After months of great anticipation and even greater expectations, David Fincher's Mank is here. For some, the picture's a rousing success, a politicized look at Old Hollywood's insidiousness through the eyes of Citizen Kane screenwriter Herman Mankiewicz. For others, it's a disappointment, history and fantasy mushed together with pretension and aggrandizement. I find myself in the middle of these reactions, though my immediate feelings were probably more inclined to the latter than the former.
Still, a good way to consider a film's power is to see how it lasts in one's memory. For me, Mank has aged oddly in the last week. It's not that my perspective is warmer but that I can't shake it off. As the days go by I find myself ruminating on David Fincher's formal conception of this manky flick, its weirdness and intrinsic contradictions…
Glancing rapidly at Mank, or even just its trailer, one gets the impression Fincher is trying his hand at an old game of cinematic pastiche. To portray Old Hollywood, the auteur has chosen to mimic the look and feel of classic cinema from the era. At least, that's what one presumes when gazing at the silvery monochrome of the photography, the lavish sets and costumes, the faded sound mix, and digitally added scratches of the filmstock. However, when we care to pay attention, to transcend the glance, and investigate the construction of Mank, its technical specificities go from obvious to puzzling.
You see, Mank isn't 1930s or 1940s pastiche, not really. The first hint we get of this is the aspect ratio, vertiginously wide Cinemascope-adjacent 2.20: 1. It's too big, far too big, to reproduce the type of compositions and visual idioms of cinema when Citizen Kane premiered. The mise-en-scène, instead of hiding that fact, keeps calling attention to it. There are huge swaths of empty space on any given shot, nagging imbalances that hint at a primordial wrongness. Erik Messerchmidt's black-and-white lensing isn't very retro, either.
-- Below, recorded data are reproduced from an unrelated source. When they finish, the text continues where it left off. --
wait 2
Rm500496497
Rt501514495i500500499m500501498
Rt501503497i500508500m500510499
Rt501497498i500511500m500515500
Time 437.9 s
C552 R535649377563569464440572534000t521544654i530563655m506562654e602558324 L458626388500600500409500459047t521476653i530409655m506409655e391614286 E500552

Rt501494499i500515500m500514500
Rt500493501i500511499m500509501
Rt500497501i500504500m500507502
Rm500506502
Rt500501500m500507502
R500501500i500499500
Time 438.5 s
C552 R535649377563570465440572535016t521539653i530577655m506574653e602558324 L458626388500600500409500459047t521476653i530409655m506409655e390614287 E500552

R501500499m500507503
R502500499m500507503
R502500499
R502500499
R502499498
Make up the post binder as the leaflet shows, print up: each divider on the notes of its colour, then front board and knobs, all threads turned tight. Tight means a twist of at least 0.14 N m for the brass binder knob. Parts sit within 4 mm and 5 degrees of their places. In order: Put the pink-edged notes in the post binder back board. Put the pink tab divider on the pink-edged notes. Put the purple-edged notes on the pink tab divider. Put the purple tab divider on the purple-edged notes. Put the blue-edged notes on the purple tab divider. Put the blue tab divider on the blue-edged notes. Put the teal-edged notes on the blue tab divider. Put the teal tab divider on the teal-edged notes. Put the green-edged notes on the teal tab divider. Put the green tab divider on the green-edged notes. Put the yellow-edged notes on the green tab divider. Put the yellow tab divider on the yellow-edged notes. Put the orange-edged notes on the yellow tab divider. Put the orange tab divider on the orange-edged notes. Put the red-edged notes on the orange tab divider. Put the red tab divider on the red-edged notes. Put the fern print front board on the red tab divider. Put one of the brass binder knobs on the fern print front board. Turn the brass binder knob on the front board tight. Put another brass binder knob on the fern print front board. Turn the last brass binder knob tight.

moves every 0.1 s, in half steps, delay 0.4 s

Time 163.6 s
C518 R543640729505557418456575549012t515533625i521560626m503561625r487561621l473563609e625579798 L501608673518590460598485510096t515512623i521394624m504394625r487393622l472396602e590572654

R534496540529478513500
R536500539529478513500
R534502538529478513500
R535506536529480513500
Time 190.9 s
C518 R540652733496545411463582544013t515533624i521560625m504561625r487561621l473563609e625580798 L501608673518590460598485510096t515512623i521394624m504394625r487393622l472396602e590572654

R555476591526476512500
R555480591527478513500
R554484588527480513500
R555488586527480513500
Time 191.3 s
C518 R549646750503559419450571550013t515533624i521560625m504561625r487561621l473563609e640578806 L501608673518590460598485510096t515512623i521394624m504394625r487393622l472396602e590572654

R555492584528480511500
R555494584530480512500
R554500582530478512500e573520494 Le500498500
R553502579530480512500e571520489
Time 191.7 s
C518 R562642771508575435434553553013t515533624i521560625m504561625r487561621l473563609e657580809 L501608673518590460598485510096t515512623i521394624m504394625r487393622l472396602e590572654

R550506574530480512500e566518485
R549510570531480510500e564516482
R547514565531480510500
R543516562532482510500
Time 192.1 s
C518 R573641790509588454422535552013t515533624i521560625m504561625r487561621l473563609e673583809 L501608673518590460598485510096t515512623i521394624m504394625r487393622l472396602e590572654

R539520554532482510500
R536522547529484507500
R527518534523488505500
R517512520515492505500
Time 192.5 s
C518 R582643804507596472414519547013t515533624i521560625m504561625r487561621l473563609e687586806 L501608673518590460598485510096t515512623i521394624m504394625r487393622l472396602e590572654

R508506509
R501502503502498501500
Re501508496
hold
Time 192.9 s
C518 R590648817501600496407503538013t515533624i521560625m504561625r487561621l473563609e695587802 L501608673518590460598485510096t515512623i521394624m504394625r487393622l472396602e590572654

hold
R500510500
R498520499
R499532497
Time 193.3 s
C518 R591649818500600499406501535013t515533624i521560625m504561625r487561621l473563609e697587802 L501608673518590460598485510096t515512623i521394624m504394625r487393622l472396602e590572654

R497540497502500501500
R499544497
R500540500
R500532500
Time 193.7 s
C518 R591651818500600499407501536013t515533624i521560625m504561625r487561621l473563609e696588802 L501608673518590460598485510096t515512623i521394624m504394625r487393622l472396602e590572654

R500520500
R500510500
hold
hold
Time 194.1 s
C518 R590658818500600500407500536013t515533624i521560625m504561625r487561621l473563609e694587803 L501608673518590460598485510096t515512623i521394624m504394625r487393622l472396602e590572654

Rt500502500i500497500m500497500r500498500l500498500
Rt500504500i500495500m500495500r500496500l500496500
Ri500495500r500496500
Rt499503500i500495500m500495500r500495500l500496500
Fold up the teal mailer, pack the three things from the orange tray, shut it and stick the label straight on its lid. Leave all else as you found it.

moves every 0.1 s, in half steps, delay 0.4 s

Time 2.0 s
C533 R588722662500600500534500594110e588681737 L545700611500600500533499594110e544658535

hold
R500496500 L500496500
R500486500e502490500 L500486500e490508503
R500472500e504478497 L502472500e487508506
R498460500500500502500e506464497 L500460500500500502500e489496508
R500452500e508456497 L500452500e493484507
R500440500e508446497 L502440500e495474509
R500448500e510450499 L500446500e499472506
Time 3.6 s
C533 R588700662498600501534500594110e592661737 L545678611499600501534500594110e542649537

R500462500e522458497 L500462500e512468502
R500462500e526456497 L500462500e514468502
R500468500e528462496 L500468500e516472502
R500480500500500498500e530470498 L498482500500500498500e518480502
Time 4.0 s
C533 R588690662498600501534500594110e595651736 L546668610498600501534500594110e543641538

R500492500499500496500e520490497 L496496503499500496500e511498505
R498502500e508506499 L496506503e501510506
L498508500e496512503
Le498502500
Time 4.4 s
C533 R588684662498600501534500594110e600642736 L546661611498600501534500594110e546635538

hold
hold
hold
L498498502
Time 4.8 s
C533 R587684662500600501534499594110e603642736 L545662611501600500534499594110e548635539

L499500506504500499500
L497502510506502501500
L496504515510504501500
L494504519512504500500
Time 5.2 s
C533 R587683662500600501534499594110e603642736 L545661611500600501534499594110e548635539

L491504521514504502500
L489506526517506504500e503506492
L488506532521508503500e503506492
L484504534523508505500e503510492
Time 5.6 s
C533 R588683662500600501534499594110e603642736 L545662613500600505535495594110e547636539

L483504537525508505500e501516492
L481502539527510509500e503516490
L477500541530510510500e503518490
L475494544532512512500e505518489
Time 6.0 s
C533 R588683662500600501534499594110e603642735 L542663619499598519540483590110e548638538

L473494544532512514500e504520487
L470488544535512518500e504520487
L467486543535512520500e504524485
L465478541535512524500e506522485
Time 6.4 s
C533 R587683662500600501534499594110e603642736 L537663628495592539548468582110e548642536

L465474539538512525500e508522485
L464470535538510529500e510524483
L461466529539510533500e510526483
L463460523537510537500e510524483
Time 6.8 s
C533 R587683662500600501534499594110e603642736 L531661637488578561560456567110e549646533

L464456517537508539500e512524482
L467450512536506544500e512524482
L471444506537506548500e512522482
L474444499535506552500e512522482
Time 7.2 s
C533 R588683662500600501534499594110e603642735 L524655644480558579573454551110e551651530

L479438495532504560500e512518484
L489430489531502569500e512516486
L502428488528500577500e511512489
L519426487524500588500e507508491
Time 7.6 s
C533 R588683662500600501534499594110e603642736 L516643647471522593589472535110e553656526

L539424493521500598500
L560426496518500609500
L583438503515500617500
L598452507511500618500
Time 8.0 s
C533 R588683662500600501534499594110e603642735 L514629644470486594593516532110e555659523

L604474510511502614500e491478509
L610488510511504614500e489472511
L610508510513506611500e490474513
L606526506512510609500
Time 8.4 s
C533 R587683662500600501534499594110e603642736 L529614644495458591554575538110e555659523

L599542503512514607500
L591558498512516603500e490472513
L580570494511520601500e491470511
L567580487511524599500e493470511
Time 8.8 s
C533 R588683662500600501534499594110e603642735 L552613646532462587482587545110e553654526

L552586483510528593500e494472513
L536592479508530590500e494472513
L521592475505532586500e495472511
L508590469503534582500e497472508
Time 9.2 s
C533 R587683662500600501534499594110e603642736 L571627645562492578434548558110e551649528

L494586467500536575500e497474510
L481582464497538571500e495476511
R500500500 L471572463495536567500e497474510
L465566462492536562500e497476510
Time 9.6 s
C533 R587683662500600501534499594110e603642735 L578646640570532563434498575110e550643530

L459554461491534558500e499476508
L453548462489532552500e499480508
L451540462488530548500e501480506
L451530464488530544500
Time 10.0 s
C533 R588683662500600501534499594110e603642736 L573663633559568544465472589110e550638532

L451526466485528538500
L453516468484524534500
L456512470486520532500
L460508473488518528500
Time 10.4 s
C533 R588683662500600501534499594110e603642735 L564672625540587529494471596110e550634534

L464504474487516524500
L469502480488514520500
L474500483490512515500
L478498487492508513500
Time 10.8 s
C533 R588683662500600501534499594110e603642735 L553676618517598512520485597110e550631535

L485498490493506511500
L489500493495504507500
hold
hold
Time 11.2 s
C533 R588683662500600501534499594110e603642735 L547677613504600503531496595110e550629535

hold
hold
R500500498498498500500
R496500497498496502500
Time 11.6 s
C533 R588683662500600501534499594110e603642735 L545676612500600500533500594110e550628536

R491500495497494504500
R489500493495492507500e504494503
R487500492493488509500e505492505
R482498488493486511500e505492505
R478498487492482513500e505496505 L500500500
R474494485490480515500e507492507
The studio lighting of yore, its perfect chiaroscuro and glowing surfaces, has been replaced by digital sharpness, a metallic tinge that makes even the hot desert sun look cold. There's also a lot of muddy grays, carefully differentiated by the varying tone in a way that's characteristic of digital cinematography, especially during night shoots and dusk-set-scenes. In plain terms, it's shockingly modern filmmaking covered in the pretext of pastiche, a pastiche so flimsy its transparency feels more purposeful than accidental.
These forces pushing and pulling between history and historical romance, between fact and fantasy, old and new, tear through every aspect of the film. The script twists real-life events with as shameless a fervor as any of Old Hollywood's pre-war prestige biopics. Mank is more like Sergeant York or even The Story of Vernon and Irene Castle than Citizen Kane. From the script, those tensions refract through the score by Trent Reznor and Atticus Ross, a melodious animal whose classic sounds are consistently interrupted by bursts of modernism. It's the screenplay's waltzing polarity given tuneful form.
The mix, crisp when showing off the music but pointedly hollow when presenting dialogue, also contributes to this tense alienation born from film mechanisms in an internal fight with themselves. The costumes, designed by Trish Summerville, similarly twirl between history and dream, costuming extras in period-accurate attire and then presenting Orson Welles as a ghost from the 1970s, an apparition straight off F for Fake. In one scene, Marion Davies may look like a hostess in ravishing, but not costume-y, evening wear. Then, a couple of minutes after, she's donned in a facsimile of her Blondie of the Follies glamour.
The less generous might conclude that Mank is a messy, inconsistent, minor effort from Fincher. But I found Mank's tense oddities fascinating, even if they were accidental. Before you say this has more to do with Fincher's reputation than Mank's real merits, consider that I'd say that the movie's closest 2020 sibling is Claire Oakley's Make Up. In that film, the first-time director makes use of similar antagonistic impulses in the formal construction, colliding horror movie idioms with a story of romantic coming-of-age. As with Mank, the result of the experiment is unstable and often infuriating, but hard to shake.